Auch die Autoren brechen mit stereotypen Vorstellungen. So nehmen sie das vorweg, was eine 2019 vor Corona durch die Konrad-Adenauer-Stiftung durchgeführte und vor Kurzem veröffentliche Studie, deutlich macht: Ein Zehntel aller deutschen Bürger*innen geht heute sicher davon aus, das die Welt von geheimen Mächten gesteuert wird (Roose 2020) – und das durch alle Schichten der Gesellschaft hinweg. Laut Alt und Schiffer eint die Menschen, die an Verschwörungstheorien glauben, das unbedingte Suchen nach Kausalitäten, wo es möglicherweise gar keine gibt.

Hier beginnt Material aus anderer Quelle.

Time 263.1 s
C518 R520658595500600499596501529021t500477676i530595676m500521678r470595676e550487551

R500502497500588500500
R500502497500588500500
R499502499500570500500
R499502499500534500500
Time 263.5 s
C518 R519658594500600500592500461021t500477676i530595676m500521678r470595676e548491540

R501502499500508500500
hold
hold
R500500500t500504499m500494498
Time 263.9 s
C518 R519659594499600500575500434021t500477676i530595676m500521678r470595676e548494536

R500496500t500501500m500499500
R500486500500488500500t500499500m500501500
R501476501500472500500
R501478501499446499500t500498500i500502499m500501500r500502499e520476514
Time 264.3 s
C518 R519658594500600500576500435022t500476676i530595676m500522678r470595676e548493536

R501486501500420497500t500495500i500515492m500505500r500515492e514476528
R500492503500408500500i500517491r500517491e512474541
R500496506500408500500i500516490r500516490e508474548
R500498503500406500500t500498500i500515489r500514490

Diese Suche nach Kausalitäten, die – wie man an anderer Stelle bei Butter nachlesen kann, kulturgeschichtlich erst durch das Aufkommen der Naturwissenschaften im Zusammenspiel mit philosophischen Konzepten zur Intentionalität dominant wurde – wird von Alt und Schiffer dann psychologisch ausgedeutet. Die Suche nach Kausalitäten oder auch nach komplexen, alternativen Erklärungen sehen sie als Bias an, der Menschen dazu verleitet, immer danach zu fragen, wer es gewesen ist und hinter jedweder schwerwiegenden Veränderung einen gleichsam schwerwiegenden Grund zu vermuten, auch wenn da gar kein Grund ist. Es ist also das Gehirn, dass für Verschwörungstheorien verantwortlich ist und die verschwörungssuchende Verhaltensweise ist, folgt man Alt und Schiffer, nachvollziehbar.

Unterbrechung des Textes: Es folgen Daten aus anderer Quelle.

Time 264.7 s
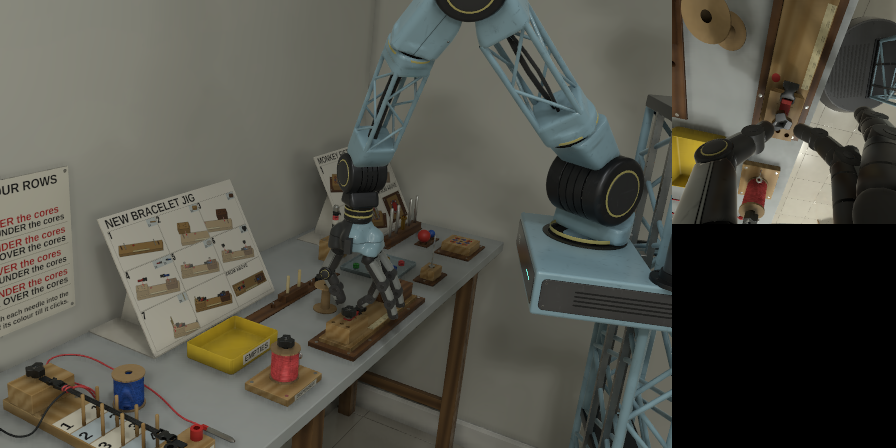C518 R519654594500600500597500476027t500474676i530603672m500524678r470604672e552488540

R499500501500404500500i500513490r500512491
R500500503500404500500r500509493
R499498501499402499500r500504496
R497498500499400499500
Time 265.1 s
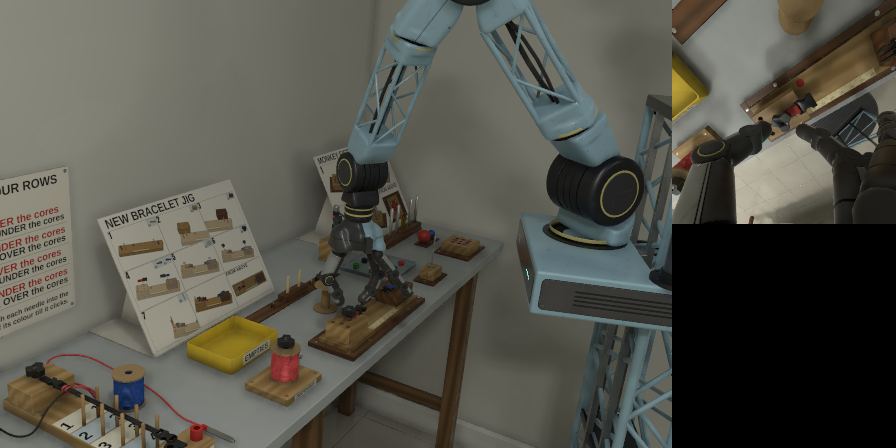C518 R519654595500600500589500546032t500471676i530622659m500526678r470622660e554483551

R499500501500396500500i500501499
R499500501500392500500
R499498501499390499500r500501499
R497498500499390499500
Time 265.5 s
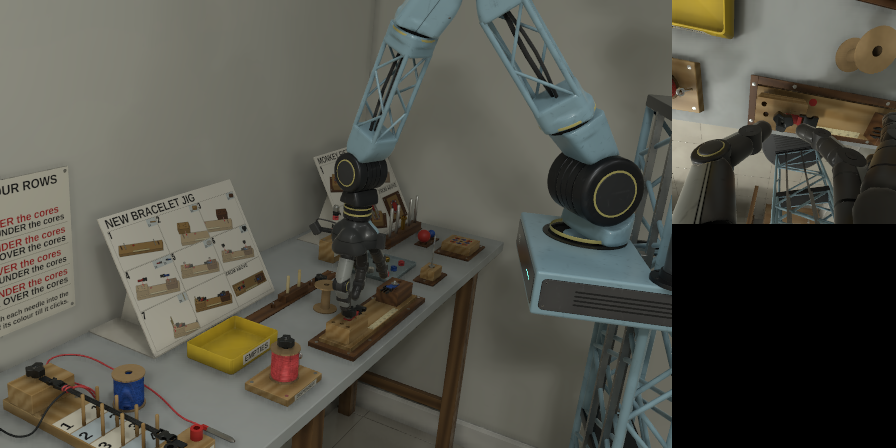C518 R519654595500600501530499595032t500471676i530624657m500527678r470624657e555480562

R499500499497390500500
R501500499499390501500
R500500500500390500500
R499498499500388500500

Selbstversuch in der Filterblase – Botkommunikation und Echsenmenschen

Eindrücklich weisen die Autoren in einem medialen Selbstversuch darauf hin, dass die Diskussion und Verbreitung von Verschwörungstheorien, insbesondere in sozialen Medien, in geschlossenen Räumen beziehungsweise gesteuert durch die Algorithmen, sich ebendort selbst verstärkt. Es entsteht eine Echokammer: Wer anfängt, sich mit Verschwörungstheorien auseinanderzusetzen, bekommt von den Algorithmen immer mehr Gruppen, News, Videos oder Werbeangebote zu Verschwörungstheorien vorgeschlagen.

Alt und Schiffer machen so die Wirkungsweisen und die Realität verschwörungstheoretischen Denkens im Netz sichtbar. Um dies möglichst realitätsnah zu ermöglichen, kreieren sie den imaginären Internetnutzer Hans Fuchs, für den das Internet durchaus noch „Neuland“ ist. Hans Fuchs war Türsteher am Hamburger Dammtor, unterwegs mit einem Kartoffelfrachter, Motorradfahrer – jetzt langweilt er sich und entdeckt das Internet. Mit Hans Fuchs schaffen die Autoren eine Person, die wohl genauso anfällig für Verschwörungstheorien ist wie jeder andere auch.

Als Hans Fuchs begegeben sie sich vermeintlich naiv bei Facebook auf die Suche nach der Wahrheit der Verschwörung. Den Autoren eröffnet Hans Fuchs den Zugang zu Räumen, in die Journalist*innen sonst nicht vordringen können. Fuchs kommuniziert im Netz nicht nur mit Bots, sondern auch mit realen Verschwörungstheoretiker*innen. Letztlich löschen die Autoren Hans Fuchs; er steigt aus der Maschinerie der Newsmeldungen, Nachrichten und Veranstaltungseinladungen der sozialen Medien aus.

Die eigens für den Versuch erschaffene digitale Person lässt die Verschwörungstheorien zurück. Dies haben viele Menschen getan und auch mit diesen haben sich die Autoren unterhalten und ihre Geschichten im Buch sichtbar gemacht. Am Ende ihres Trips verlassen sie nach mehreren Stunden Informationsbeschallung eine Veranstaltung des oben schon erwähnten David Icke – des Fussballers mit den Echsenmenschen. Wo vorher Frustration und Erschütterung die Konfrontation mit den Verschwörungstheorien und ihren Anhänger*innen bestimmten, ist es nun Wut, die freilich recht unbestimmt auf die Leichtgläubigkeit der Menschen gerichtet ist.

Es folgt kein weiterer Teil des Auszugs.